The stir of the arrival of Possessionaten Bilberg and his daughter had passed away from about the inn, and stillness reigned around on every side, on the wide meadows in front, and on the long, low, rocky ridge beyond them. Possessionaten Bilberg was smoking a cigar in the wide porch, and quietly thinking. Elsa had flown down to tell him of Karin's trouble, and now he greeted the trusted maid almost with respect as she came to him to ask some questions about their approaching departure.
He got up stiffly and took Karin by the hand, as he said simply, "I am sorry to hear that you have had trouble.

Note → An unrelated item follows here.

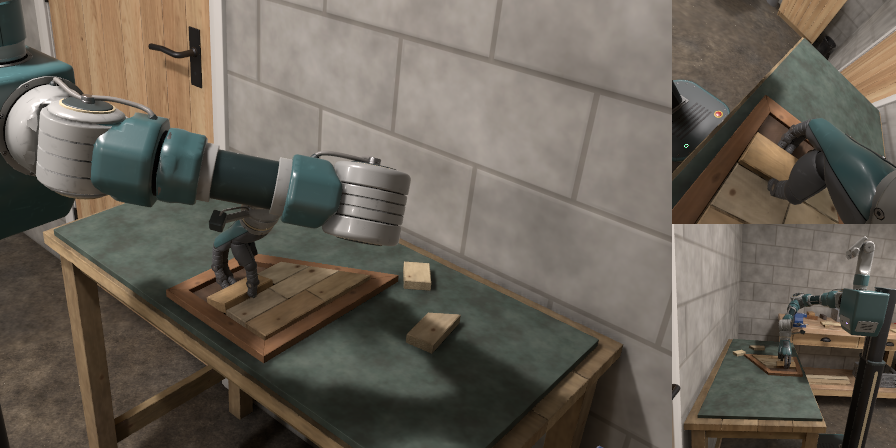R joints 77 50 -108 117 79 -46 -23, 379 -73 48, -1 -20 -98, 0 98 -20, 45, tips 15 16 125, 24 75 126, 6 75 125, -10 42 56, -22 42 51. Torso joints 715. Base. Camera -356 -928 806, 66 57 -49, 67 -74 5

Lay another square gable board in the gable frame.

Your mother was old, I daresay," he added, as he dropped her hand.
"Yes, old and feeble," was the reply.
Karin waited a moment, and then began to speak of the journey.

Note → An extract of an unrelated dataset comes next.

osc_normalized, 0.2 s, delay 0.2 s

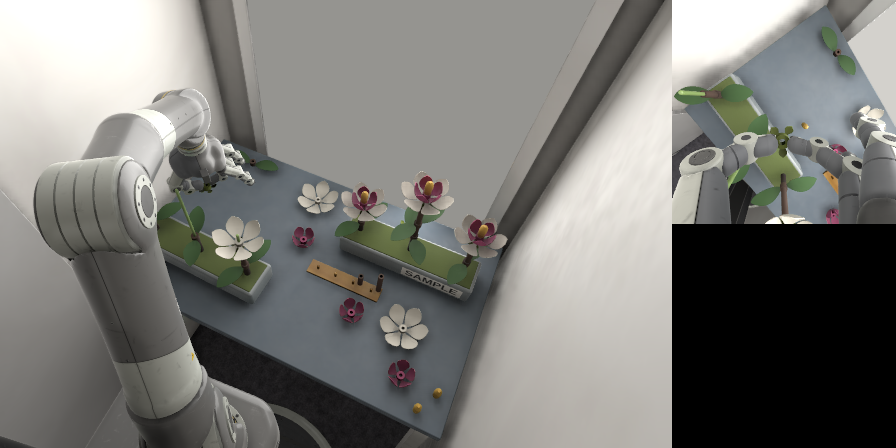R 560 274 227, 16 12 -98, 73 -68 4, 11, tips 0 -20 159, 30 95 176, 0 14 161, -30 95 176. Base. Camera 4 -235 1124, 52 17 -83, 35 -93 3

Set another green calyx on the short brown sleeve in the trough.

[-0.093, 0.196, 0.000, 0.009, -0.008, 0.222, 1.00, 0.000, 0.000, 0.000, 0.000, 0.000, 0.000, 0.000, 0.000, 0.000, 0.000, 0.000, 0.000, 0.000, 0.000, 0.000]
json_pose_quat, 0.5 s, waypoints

"Yes; it will be this evening," he said, and his face wore a most peculiar expression, as if some struggle was going on within him.
At last he began: "I have had time to see more of Elsa than usual, and when she was with young companions. There is something about her as if her pleasure were the most important thing to everybody, and she rather thought nobody was quite equal to herself."
It is possible that these peculiarities had become Elsa's by inheritance, as her father was not without his own tendencies in that direction—a fact of which he was naturally unconscious.
He went on: "You have been a good girl, Karin, and I am pleased with you. Elsa needs now some one who has a right to take her more steadily in hand."
There was a pause, and the tears sprang to Karin's eyes. Was she to be dismissed, when she felt almost as much at home in her master's house as his daughter herself?
"Yes, you have been a good girl, Karin, and you deserve your reward. You never ought to leave my home. What Elsa needs, though, is a mother's care. She needs one who with a mother's name will have a strong right to her respect and her affection."
He paused a moment. Karin, not knowing what else to do, dropped a courtesy, and waited for him to go on. He got up, blushed, took a few steps on the piazza, and then turned and said abruptly: "I am going to be married, and I want you to tell Elsa about it. Tell her that it is the lady whom the children called 'aunty' there in the country—their mother's sister. She is willing to marry me. I never thought to get such a good wife." And Possessionaten Bilberg looked humble, for perhaps the first time in his life.
"She is not like me in many things," he continued, as if pleased with his subject. "She is pious—something I don't quite understand, but it makes me sure she will be a good mother to Elsa. I really believe she would hardly have taken me if she had not longed to get my child under her care," said Possessionaten, with another unwonted attack of humility. "Please tell Elsa at once," he said, and sat down again, to indicate that the interview was over.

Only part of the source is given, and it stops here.